Plainclothes assignments can mean a variety of duties to many agencies but the agency with the most variety is undoubtedly my former agency, the NYPD.

While the NYPD clearly delineates between plainclothes assignments, investigative assignments and undercover assignments, many other agencies do not. That is based, mostly, on the fact that the NYPD is an enormous police agency and there is so much specialization of assignments.


I personally believe there is a great difference between working in an undercover capacity and working in a plainclothes detail as an investigator or enforcement officer.  To better illustrate the differences, I will first describe the varied categories of typical police assignments involving plainclothes work before discussing the problems and preparations for making the transition.

Street Crime Units, also called Anti-Crime Units are plainclothes units utilizing non-descript (sometimes) unmarked police vehicles where the officers are hand-picked because of their ability to be self-motivated and have previously shown consistent high arrest activity.

These officers are expected to make ‘observation’ self-initiated arrests involving robberies, burglaries, firearms, rapes, shootings, assaults or any violent crime.                                                                                                                                                             

In the NYPD, when I was working Precinct Anti-crime, it was discouraged and looked-down upon to make drug arrests because in New York City there are too many drug locations in the street. The plainclothes anti-crime officers were supposed to make observation felony violent crime arrests, especially gun collars.

The other reason behind the frowning upon drug arrests was the NYPD’s old misconception about making drug arrests can lead to corruption.  It was an antiquated mentality left over from the Knapp Commission era i.e. Serpico’s time. In my opinion, hurt the effectiveness of the NYPD and its ability to effectively combat crime back in the late 1970s through the early 1990s.  Giuliani and Bratton changed those policies.

Gang Units, in my opinion, should be working strictly plainclothes because all their work is on the streets.  For the gang unit to be fully effective and successful, I believe they will have to follow gang members, observe drug sales by gang members, occasionally conduct decoy operations in gang areas and conduct investigations on these gangs. Intelligence, stealth and a proactive posture should be the modus operandi of any gang unit, regardless of size.

 Decoy Units consist of plainclothes officers who work high-crime areas and pose as potential victims of crimes, such as robbery, rape, larceny and pick-pocketing. These are crimes in which a victim is directly approached by a criminal. These units involve one or more officers acting like commuters, shoppers, drunks or anyone who can make a desirable victim to a street criminal while plainclothes back-up teams are blending into the area and ready to swoop down on the perpetrator in seconds as well as protect the decoy officer.

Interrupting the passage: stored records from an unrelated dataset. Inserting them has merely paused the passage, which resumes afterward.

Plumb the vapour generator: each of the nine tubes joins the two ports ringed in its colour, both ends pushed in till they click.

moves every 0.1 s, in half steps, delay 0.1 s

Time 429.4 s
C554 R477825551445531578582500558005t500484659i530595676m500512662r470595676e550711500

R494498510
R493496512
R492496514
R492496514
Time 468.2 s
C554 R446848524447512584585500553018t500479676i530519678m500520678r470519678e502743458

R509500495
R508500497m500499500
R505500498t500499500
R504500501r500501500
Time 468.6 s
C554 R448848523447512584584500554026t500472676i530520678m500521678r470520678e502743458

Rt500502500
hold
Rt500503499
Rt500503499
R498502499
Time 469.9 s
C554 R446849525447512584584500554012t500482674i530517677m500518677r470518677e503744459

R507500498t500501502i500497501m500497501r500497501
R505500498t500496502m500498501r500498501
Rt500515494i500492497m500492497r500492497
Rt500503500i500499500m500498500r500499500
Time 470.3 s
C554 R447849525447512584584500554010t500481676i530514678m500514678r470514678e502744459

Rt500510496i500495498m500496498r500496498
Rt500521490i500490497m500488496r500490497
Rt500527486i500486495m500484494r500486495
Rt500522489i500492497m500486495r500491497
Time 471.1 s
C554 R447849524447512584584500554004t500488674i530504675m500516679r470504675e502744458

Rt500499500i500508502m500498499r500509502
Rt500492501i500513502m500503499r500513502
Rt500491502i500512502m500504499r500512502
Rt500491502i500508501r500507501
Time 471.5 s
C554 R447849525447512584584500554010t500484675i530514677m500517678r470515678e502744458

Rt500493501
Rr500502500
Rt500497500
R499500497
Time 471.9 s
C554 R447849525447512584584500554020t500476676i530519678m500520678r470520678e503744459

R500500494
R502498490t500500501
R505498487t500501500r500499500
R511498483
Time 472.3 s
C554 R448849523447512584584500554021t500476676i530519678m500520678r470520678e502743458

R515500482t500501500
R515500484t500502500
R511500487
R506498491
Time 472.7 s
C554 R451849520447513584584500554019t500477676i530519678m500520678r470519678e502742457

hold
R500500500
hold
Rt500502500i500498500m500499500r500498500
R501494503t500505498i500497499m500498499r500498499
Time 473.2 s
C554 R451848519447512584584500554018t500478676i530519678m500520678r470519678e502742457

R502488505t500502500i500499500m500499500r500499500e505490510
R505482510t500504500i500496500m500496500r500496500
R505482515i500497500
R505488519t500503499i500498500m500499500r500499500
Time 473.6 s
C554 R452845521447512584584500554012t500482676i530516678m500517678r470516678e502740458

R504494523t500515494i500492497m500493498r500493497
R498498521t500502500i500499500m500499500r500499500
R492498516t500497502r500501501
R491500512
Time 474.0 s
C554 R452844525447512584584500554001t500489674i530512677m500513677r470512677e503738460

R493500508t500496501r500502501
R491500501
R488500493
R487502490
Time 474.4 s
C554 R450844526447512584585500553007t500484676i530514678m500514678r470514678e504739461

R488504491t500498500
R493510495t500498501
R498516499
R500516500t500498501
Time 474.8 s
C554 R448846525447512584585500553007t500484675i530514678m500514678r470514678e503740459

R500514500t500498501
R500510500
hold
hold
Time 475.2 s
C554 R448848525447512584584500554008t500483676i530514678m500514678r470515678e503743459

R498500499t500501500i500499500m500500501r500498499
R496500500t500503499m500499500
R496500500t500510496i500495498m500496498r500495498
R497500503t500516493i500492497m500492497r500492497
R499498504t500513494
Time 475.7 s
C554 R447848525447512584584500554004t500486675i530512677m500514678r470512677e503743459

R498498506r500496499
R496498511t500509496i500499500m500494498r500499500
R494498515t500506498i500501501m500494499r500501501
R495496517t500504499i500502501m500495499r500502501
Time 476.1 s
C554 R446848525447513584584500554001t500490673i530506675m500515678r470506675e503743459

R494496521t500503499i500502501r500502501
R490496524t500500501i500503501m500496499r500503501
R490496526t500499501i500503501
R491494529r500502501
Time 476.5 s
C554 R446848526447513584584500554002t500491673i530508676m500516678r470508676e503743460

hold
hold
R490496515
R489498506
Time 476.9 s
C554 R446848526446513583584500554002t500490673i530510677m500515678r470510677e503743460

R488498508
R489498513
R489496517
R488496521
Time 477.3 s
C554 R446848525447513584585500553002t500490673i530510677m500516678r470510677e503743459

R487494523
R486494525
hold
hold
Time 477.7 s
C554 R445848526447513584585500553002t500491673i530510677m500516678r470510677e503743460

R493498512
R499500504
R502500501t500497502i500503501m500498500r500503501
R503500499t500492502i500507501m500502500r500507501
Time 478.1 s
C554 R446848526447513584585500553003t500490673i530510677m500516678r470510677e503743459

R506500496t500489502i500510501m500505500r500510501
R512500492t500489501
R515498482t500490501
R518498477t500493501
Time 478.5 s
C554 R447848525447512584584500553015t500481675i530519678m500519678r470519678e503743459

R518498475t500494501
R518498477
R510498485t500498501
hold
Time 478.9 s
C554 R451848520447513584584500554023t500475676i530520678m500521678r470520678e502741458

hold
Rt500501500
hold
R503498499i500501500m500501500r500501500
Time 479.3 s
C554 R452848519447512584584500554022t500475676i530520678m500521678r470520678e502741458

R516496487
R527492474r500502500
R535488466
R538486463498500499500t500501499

Investigative units are those units that may involve the necessity for the officers to work in plainclothes, often referred to as soft clothes (jeans and sneakers) rather than business attire (suit and tie), to conduct investigations in a more efficient and covert manner when necessary.  These investigative units are robbery investigation, auto crime investigation, pickpocket units, burglary units, prostitution and narcotics units.

Undercover officers are those officers who will be working only in an undercover capacity for the duration of his or her assignment.  These assignments typically involve the undercover purchase of drugs, illegal firearms, prostitution and stolen property or the reverse sales of any contraband.

Undercover officers should be issued fictitious identification and have their fictitious and own personal information ‘flagged’ in the system for protection. Undercover officers should never perform uniformed duties in the area they will be performing undercover duties.

This is the area where many agencies make serious mistakes with undercover deployment.

During the five-day undercover school at the Northeast Counterdrug Training Center in Pennsylvania, I had occasion to instruct an experienced undercover officer from the northeast on undercover tactics and safety protocols.  The officer made me cringe when he told me how he works uniform patrol during an 8Am to 4Pm tour and then works a 4Pm to Midnight shift as an undercover officer to buy drugs in the same county.  I told him to never do that again!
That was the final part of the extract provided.